Magic Mushrooms: exploring and treating null data with Mage

Front page > Programming > Magic Mushrooms: exploring and treating null data with Mage

Magic Mushrooms: exploring and treating null data with Mage

Published on 2024-08-27

Browse:471

Mage is a powerful tool for ETL tasks, with features that enable data exploration and mining, quick visualizations through graph templates and several other features that transform your work with data into something magical.

In data processing, during an ETL process it is common to find missing data that can generate problems in the future, depending on the activity we are going to carry out with the dataset, null data can be quite disruptive.

To identify the absence of data in our dataset, we can use Python and the pandas library to check the data that presents null values, in addition we can create graphs that show even more clearly the impact of these null values in our dataset.

Our pipeline consists of 4 steps: starting with loading the data, two processing steps and exporting the data.

Cogumelos Mágicos: explorando e tratando dados nulos com Mage

Data Loader

In this article we will use the dataset: Binary Prediction of Poisonous Mushrooms which is available on Kaggle as part of a competition. Let's use the training dataset available on the website.

Let's create a Data Loader step using python to be able to load the data we are going to use. Before this step, I created a table in the Postgres database, which I have locally on my machine, to be able to load the data. As the data is in Postgres, we will use the already defined Postgres load template within Mage.
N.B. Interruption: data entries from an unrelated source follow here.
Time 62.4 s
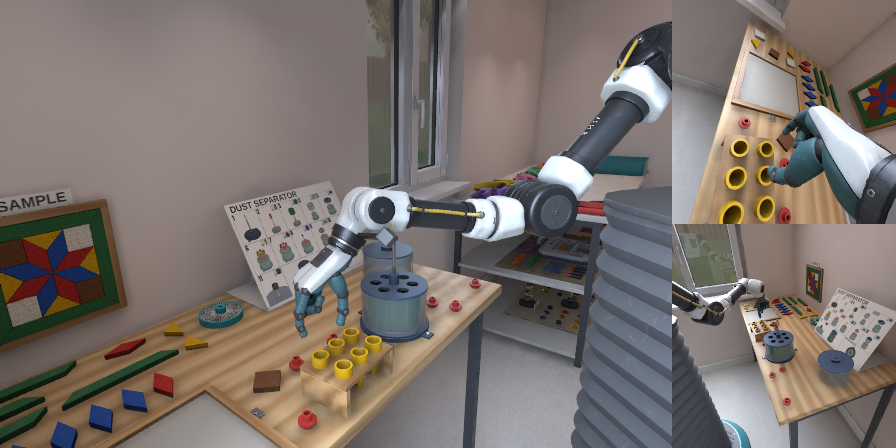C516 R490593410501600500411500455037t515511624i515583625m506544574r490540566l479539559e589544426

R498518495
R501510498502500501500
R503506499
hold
from mage_ai.settings.repo import get_repo_path
from mage_ai.io.config import ConfigFileLoader
from mage_ai.io.postgres import Postgres
from os import path

if 'data_loader' not in globals():
    from mage_ai.data_preparation.decorators import data_loader

if 'test' not in globals():
    from mage_ai.data_preparation.decorators import test

@data_loader
def load_data_from_postgres(*args, **kwargs):
    """
    Template for loading data from a PostgreSQL database.
    Specify your configuration settings in 'io_config.yaml'.
    Docs: https://docs.mage.ai/design/data-loading#postgresql
    """
    query = 'SELECT * FROM mushroom'  # Specify your SQL query here
    config_path = path.join(get_repo_path(), 'io_config.yaml')
    config_profile = 'default'

    with Postgres.with_config(ConfigFileLoader(config_path, config_profile)) as loader:

        return loader.load(query)

@test
def test_output(output, *args) -> None:
    """
    Template code for testing the output of the block.
    """

    assert output is not None, 'The output is undefined'

Within the function load_data_from_postgres() we will define the query that we will use to load the table in the database. In my case, I configured the bank information in the file io_config.yaml where it is defined as the default configuration, so we only need to pass the default name to the variable config_profile.
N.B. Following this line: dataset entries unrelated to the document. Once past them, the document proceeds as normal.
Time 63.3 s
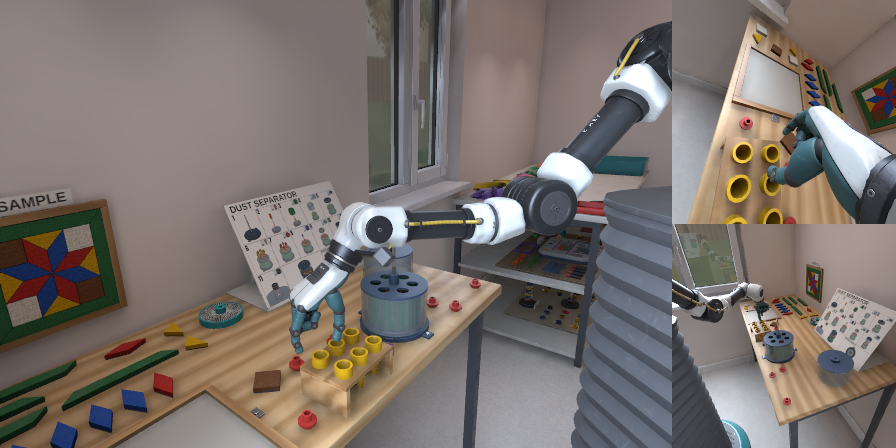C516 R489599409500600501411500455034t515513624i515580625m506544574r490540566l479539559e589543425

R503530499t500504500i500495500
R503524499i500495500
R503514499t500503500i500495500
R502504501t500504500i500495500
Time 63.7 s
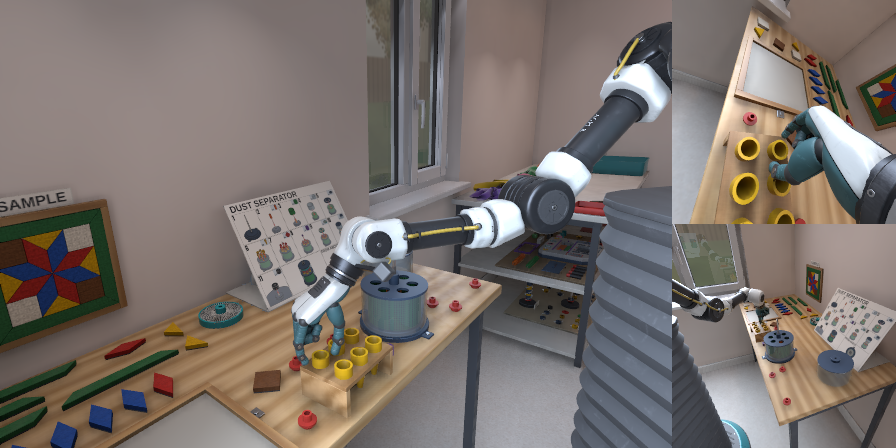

After executing the block, we will use the Add chart feature, which will provide information about our data through already defined templates. Just click on the icon next to the play button, marked in the image with a yellow line.

Cogumelos Mágicos: explorando e tratando dados nulos com Mage

We will select two options to explore our dataset further, the summay_overview and feature_profiles options. Through summary_overview, we obtain information about the number of columns and rows in the dataset. We can also view the total number of columns by type, for example the total number of categorical, numeric and Boolean columns. Feature_profiles, on the other hand, presents more descriptive information about the data, such as: type, minimum value, maximum value, among other information, we can even visualize the missing values, which are the focus of our treatment.

To be able to focus more on missing data, let's use the template: % of missing values, a bar graph with the percentage of data that is missing, in each of the columns.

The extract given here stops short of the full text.